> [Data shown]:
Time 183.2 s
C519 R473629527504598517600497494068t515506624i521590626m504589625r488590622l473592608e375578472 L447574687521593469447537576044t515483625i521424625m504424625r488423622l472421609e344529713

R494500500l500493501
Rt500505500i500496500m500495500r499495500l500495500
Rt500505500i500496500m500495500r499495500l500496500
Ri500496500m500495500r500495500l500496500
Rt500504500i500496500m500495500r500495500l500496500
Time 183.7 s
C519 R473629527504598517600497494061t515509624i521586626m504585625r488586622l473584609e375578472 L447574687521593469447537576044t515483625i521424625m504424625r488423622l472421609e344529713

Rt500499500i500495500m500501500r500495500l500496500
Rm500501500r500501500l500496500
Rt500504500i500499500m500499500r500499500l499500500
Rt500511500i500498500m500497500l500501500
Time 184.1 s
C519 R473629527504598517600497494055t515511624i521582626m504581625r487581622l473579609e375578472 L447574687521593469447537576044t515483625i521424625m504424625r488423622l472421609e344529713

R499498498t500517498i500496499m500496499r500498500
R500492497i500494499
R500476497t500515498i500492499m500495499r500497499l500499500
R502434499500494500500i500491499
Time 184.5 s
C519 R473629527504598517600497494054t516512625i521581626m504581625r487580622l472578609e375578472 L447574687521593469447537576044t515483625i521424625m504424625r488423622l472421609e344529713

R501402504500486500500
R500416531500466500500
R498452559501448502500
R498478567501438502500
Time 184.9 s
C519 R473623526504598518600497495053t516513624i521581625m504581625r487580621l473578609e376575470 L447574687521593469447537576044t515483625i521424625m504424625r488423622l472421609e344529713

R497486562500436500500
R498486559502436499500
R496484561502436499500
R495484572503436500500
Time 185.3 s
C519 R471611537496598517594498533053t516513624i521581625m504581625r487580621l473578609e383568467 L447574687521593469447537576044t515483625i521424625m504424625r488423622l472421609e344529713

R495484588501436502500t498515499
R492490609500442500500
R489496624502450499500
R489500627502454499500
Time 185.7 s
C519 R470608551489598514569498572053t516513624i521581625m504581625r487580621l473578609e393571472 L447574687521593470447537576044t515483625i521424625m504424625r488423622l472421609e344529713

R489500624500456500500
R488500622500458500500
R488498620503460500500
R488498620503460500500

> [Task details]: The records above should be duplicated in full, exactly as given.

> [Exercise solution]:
Time 183.2 s
C519 R473629527504598517600497494068t515506624i521590626m504589625r488590622l473592608e375578472 L447574687521593469447537576044t515483625i521424625m504424625r488423622l472421609e344529713

R494500500l500493501
Rt500505500i500496500m500495500r499495500l500495500
Rt500505500i500496500m500495500r499495500l500496500
Ri500496500m500495500r500495500l500496500
Rt500504500i500496500m500495500r500495500l500496500
Time 183.7 s
C519 R473629527504598517600497494061t515509624i521586626m504585625r488586622l473584609e375578472 L447574687521593469447537576044t515483625i521424625m504424625r488423622l472421609e344529713

Rt500499500i500495500m500501500r500495500l500496500
Rm500501500r500501500l500496500
Rt500504500i500499500m500499500r500499500l499500500
Rt500511500i500498500m500497500l500501500
Time 184.1 s
C519 R473629527504598517600497494055t515511624i521582626m504581625r487581622l473579609e375578472 L447574687521593469447537576044t515483625i521424625m504424625r488423622l472421609e344529713

R499498498t500517498i500496499m500496499r500498500
R500492497i500494499
R500476497t500515498i500492499m500495499r500497499l500499500
R502434499500494500500i500491499
Time 184.5 s
C519 R473629527504598517600497494054t516512625i521581626m504581625r487580622l472578609e375578472 L447574687521593469447537576044t515483625i521424625m504424625r488423622l472421609e344529713

R501402504500486500500
R500416531500466500500
R498452559501448502500
R498478567501438502500
Time 184.9 s
C519 R473623526504598518600497495053t516513624i521581625m504581625r487580621l473578609e376575470 L447574687521593469447537576044t515483625i521424625m504424625r488423622l472421609e344529713

R497486562500436500500
R498486559502436499500
R496484561502436499500
R495484572503436500500
Time 185.3 s
C519 R471611537496598517594498533053t516513624i521581625m504581625r487580621l473578609e383568467 L447574687521593469447537576044t515483625i521424625m504424625r488423622l472421609e344529713

R495484588501436502500t498515499
R492490609500442500500
R489496624502450499500
R489500627502454499500
Time 185.7 s
C519 R470608551489598514569498572053t516513624i521581625m504581625r487580621l473578609e393571472 L447574687521593470447537576044t515483625i521424625m504424625r488423622l472421609e344529713

R489500624500456500500
R488500622500458500500
R488498620503460500500
R488498620503460500500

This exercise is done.